Cycling offers people with disabilities a form of physical exercise, which is also an opportunity to experience mobility, independence, and freedom. As such it has huge benefits for mental and physical health and wellbeing, as is evident in the experiences of the participants in this research. The health and wellbeing impacts of cycling are particularly important for people with disabilities who have the poorest levels of mental and physical health in the population and who face multiple barriers to exercise and physical activity. Nonetheless, there is a significant knowledge deficit about the possibilities of cycling for disabled people within health policy and among health practitioners. This deficit creates further barriers to cycling and health, shoring up rather than redressing health inequalities. This paper has attempted to go some way to redressing this deficit by enabling the voices and experiences of disabled cyclists to be heard and to increase knowledge and awareness among health practitioners and policy makers and disabled people themselves. If more health professionals understood the possibilities of cycling for disabled people they could become powerful agents in interconnecting health policy and practice, raising awareness, promoting opportunities, and challenging the barriers that disabled people face in regards to cycling and enabling them to access the attendant health and wellbeing benefits.
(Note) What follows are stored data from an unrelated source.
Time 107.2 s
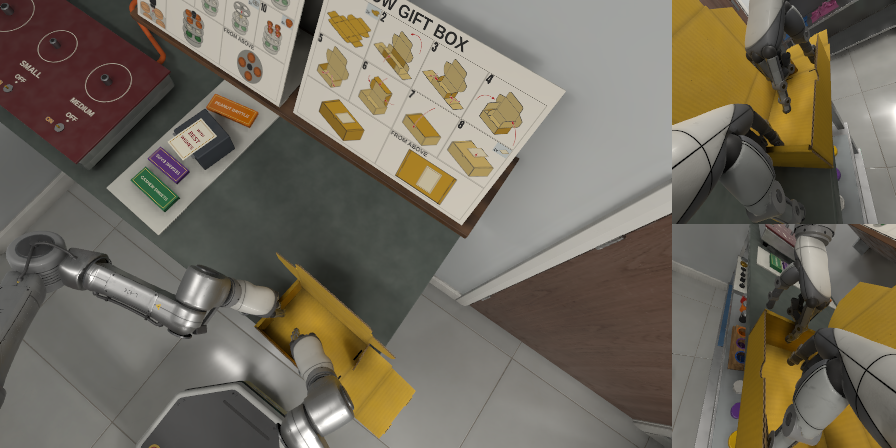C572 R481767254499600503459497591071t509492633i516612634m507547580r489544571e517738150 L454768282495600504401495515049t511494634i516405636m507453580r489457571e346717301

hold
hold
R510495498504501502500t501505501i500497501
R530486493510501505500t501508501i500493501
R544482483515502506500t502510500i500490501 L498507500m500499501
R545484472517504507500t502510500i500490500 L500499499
1There is ongoing debate about the ‘correct’ way to refer to disabled people/people with disabilities. In the UK ‘disabled people’ is the preferred term while in Ireland and internationally (e.g. UNCRPD) ‘people/persons with disabilities’ is preferred. I use both terms in order to be inclusive. As a disabled woman I am also rather jaded with the constant posturing about the ‘best’ terminology. For me, the intentions behind, and the actions which emerge from, the discussion of disabled people is much more important than arguments about semantics. This is especially so in the UK context where the British government uses the ‘correct’ terminology while perpetrating ‘grave or systematic violations of the rights of persons with disabilities’ (UN 2016: 20).
3BMI is a contested measure of health especially within Fat Studies and Fat Activism (see Cooper 2016). However, I use it here because it is widely deployed in the public health context.
7In Michael’s interview only the first fifteen minutes (out of a total of approximately fifty) were recorded as the device and the back-up recording failed. I made extensive notes at the end of the interview and I have drawn on these notes to describe Michael’s experiences; long quotes are verbatim excerpts from the recorded portion of the interview.
The author has no competing interests to declare.